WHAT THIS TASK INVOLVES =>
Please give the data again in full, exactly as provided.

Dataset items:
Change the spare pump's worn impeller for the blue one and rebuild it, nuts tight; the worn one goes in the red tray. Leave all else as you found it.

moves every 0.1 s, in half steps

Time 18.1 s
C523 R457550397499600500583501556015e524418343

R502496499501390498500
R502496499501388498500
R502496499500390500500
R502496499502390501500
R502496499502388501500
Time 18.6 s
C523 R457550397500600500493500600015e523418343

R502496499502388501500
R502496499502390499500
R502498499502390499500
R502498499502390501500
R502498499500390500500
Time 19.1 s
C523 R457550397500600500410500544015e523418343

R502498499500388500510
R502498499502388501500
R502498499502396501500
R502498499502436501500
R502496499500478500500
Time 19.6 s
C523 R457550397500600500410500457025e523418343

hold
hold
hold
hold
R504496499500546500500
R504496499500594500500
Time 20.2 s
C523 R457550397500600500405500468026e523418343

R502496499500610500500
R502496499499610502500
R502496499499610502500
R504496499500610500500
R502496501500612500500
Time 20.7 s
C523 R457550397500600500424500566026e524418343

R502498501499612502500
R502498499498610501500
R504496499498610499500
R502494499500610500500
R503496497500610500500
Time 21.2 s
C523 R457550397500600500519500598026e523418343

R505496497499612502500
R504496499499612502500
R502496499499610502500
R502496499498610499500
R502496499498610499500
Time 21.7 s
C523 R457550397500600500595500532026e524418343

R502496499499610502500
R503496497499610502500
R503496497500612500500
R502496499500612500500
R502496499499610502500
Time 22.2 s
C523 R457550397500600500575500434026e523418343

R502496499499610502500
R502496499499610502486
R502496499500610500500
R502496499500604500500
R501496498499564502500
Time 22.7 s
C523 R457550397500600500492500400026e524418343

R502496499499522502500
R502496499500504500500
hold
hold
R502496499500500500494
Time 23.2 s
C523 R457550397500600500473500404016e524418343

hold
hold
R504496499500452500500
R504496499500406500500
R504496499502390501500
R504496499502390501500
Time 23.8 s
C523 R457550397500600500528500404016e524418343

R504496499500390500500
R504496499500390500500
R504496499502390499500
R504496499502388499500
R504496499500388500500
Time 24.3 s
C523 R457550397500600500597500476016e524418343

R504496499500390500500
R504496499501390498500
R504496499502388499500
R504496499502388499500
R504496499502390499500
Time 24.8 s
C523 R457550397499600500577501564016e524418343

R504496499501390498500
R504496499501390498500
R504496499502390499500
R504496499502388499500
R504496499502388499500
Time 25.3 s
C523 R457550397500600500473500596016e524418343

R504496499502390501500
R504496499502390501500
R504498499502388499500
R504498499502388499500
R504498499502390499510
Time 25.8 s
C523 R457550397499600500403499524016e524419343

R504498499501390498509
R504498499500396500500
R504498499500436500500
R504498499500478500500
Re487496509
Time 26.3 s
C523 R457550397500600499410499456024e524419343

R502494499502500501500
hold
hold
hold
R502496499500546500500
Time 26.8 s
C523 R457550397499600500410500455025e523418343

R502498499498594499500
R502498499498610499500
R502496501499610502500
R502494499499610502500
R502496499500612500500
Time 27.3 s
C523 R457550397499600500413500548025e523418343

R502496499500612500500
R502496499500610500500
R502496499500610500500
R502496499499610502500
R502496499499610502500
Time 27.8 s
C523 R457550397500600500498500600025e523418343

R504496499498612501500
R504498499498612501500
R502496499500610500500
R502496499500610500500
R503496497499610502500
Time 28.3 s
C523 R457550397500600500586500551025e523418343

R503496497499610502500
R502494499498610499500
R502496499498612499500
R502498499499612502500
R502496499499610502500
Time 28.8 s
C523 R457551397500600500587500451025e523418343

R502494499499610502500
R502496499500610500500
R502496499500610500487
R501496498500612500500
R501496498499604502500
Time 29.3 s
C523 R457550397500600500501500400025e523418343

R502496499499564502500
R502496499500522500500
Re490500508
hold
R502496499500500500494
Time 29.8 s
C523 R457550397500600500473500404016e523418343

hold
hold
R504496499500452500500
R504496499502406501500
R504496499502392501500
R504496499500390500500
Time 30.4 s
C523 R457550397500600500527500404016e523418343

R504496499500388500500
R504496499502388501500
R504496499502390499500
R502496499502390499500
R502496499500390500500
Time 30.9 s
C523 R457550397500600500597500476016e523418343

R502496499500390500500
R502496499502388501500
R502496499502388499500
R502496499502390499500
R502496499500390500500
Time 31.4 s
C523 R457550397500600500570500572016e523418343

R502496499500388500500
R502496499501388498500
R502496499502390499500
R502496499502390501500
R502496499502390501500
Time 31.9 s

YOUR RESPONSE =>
Change the spare pump's worn impeller for the blue one and rebuild it, nuts tight; the worn one goes in the red tray. Leave all else as you found it.

moves every 0.1 s, in half steps

Time 18.1 s
C523 R457550397499600500583501556015e524418343

R502496499501390498500
R502496499501388498500
R502496499500390500500
R502496499502390501500
R502496499502388501500
Time 18.6 s
C523 R457550397500600500493500600015e523418343

R502496499502388501500
R502496499502390499500
R502498499502390499500
R502498499502390501500
R502498499500390500500
Time 19.1 s
C523 R457550397500600500410500544015e523418343

R502498499500388500510
R502498499502388501500
R502498499502396501500
R502498499502436501500
R502496499500478500500
Time 19.6 s
C523 R457550397500600500410500457025e523418343

hold
hold
hold
hold
R504496499500546500500
R504496499500594500500
Time 20.2 s
C523 R457550397500600500405500468026e523418343

R502496499500610500500
R502496499499610502500
R502496499499610502500
R504496499500610500500
R502496501500612500500
Time 20.7 s
C523 R457550397500600500424500566026e524418343

R502498501499612502500
R502498499498610501500
R504496499498610499500
R502494499500610500500
R503496497500610500500
Time 21.2 s
C523 R457550397500600500519500598026e523418343

R505496497499612502500
R504496499499612502500
R502496499499610502500
R502496499498610499500
R502496499498610499500
Time 21.7 s
C523 R457550397500600500595500532026e524418343

R502496499499610502500
R503496497499610502500
R503496497500612500500
R502496499500612500500
R502496499499610502500
Time 22.2 s
C523 R457550397500600500575500434026e523418343

R502496499499610502500
R502496499499610502486
R502496499500610500500
R502496499500604500500
R501496498499564502500
Time 22.7 s
C523 R457550397500600500492500400026e524418343

R502496499499522502500
R502496499500504500500
hold
hold
R502496499500500500494
Time 23.2 s
C523 R457550397500600500473500404016e524418343

hold
hold
R504496499500452500500
R504496499500406500500
R504496499502390501500
R504496499502390501500
Time 23.8 s
C523 R457550397500600500528500404016e524418343

R504496499500390500500
R504496499500390500500
R504496499502390499500
R504496499502388499500
R504496499500388500500
Time 24.3 s
C523 R457550397500600500597500476016e524418343

R504496499500390500500
R504496499501390498500
R504496499502388499500
R504496499502388499500
R504496499502390499500
Time 24.8 s
C523 R457550397499600500577501564016e524418343

R504496499501390498500
R504496499501390498500
R504496499502390499500
R504496499502388499500
R504496499502388499500
Time 25.3 s
C523 R457550397500600500473500596016e524418343

R504496499502390501500
R504496499502390501500
R504498499502388499500
R504498499502388499500
R504498499502390499510
Time 25.8 s
C523 R457550397499600500403499524016e524419343

R504498499501390498509
R504498499500396500500
R504498499500436500500
R504498499500478500500
Re487496509
Time 26.3 s
C523 R457550397500600499410499456024e524419343

R502494499502500501500
hold
hold
hold
R502496499500546500500
Time 26.8 s
C523 R457550397499600500410500455025e523418343

R502498499498594499500
R502498499498610499500
R502496501499610502500
R502494499499610502500
R502496499500612500500
Time 27.3 s
C523 R457550397499600500413500548025e523418343

R502496499500612500500
R502496499500610500500
R502496499500610500500
R502496499499610502500
R502496499499610502500
Time 27.8 s
C523 R457550397500600500498500600025e523418343

R504496499498612501500
R504498499498612501500
R502496499500610500500
R502496499500610500500
R503496497499610502500
Time 28.3 s
C523 R457550397500600500586500551025e523418343

R503496497499610502500
R502494499498610499500
R502496499498612499500
R502498499499612502500
R502496499499610502500
Time 28.8 s
C523 R457551397500600500587500451025e523418343

R502494499499610502500
R502496499500610500500
R502496499500610500487
R501496498500612500500
R501496498499604502500
Time 29.3 s
C523 R457550397500600500501500400025e523418343

R502496499499564502500
R502496499500522500500
Re490500508
hold
R502496499500500500494
Time 29.8 s
C523 R457550397500600500473500404016e523418343

hold
hold
R504496499500452500500
R504496499502406501500
R504496499502392501500
R504496499500390500500
Time 30.4 s
C523 R457550397500600500527500404016e523418343

R504496499500388500500
R504496499502388501500
R504496499502390499500
R502496499502390499500
R502496499500390500500
Time 30.9 s
C523 R457550397500600500597500476016e523418343

R502496499500390500500
R502496499502388501500
R502496499502388499500
R502496499502390499500
R502496499500390500500
Time 31.4 s
C523 R457550397500600500570500572016e523418343

R502496499500388500500
R502496499501388498500
R502496499502390499500
R502496499502390501500
R502496499502390501500
Time 31.9 s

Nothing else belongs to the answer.